Le cose di dopo

Il Contest del FLA2020

"le cose di dopo"... hai capito, no?

di Lavinia Lucia Di Ferdinando

Caro diario,
oggi mi è capitato di iniziare a chiedermi come sarà il “dopo”. Sì, dai, il “dopo”, “le cose di dopo” … hai capito, no? Che poi, caro diario, “le cose” c’erano prima, ci sono ora, e ci saranno “dopo”: ci devono essere, non c’è molta scelta. Fin da piccola mi hanno insegnato che non ci si può fermare, per alcuna ragione.
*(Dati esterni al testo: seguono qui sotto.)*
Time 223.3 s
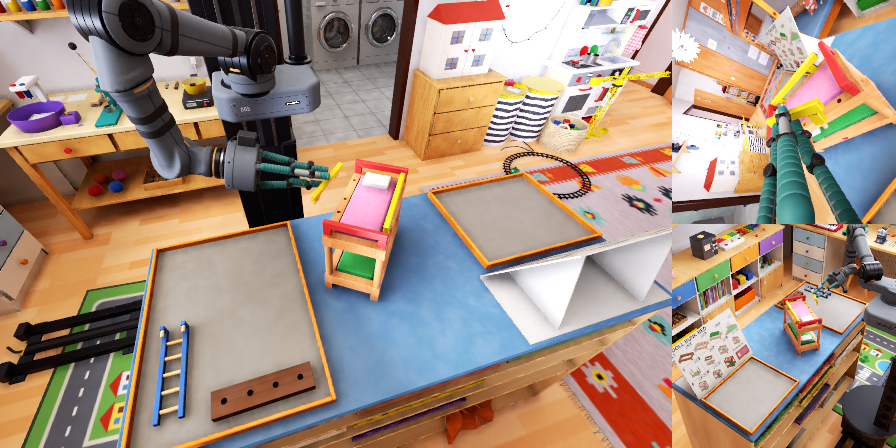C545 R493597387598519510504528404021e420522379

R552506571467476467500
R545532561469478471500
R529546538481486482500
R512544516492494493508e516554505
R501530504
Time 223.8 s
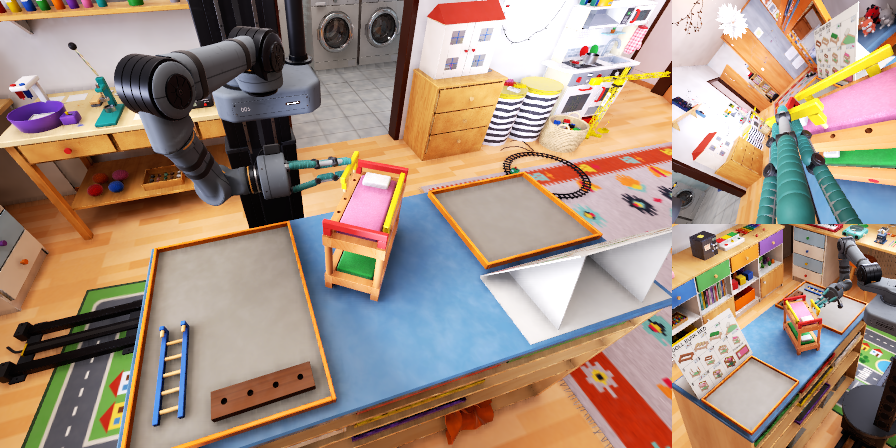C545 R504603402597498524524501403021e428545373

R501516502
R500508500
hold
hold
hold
In effetti, il primo ad insegnarmelo è stato proprio il mio amato mondo dello spettacolo: “the show must go on”. Qualsiasi cosa possa succedere, mai costituirà un valido motivo per interrompere uno spettacolo e non andare in scena. Mi ricordo ancora di quella volta in cui, dietro le quinte, il mio vestito di scena si scucì improvvisamente (sì caro diario, sto parlando proprio di quella volta in cui la mia coda da “volpe” de “il gatto e la volpe” si staccò dal mio pantalone 3 minuti prima di salire su quel palco tanto ambito...). In quel momento mi sembrò inconcepibile l’idea di entrare in scena con quella misera coda ciondolante che si trovava sull’orlo di cedere e abbandonarsi al freddo parquet del teatro comunale. Eppure, caro diario, la leggenda narra che io l'abbia fatto. Ho fieramente indossato la mia instabile coda, sono uscita dal dietro le quinte e sono salita sul palco con passo sicuro, fingendo che nulla fosse successo: insomma, quella che si dice “furba intuizione da vera volpe!” (ok, scusa diario, magari il mio umorismo molto discutibile potrei anche metterlo da parte per ora…).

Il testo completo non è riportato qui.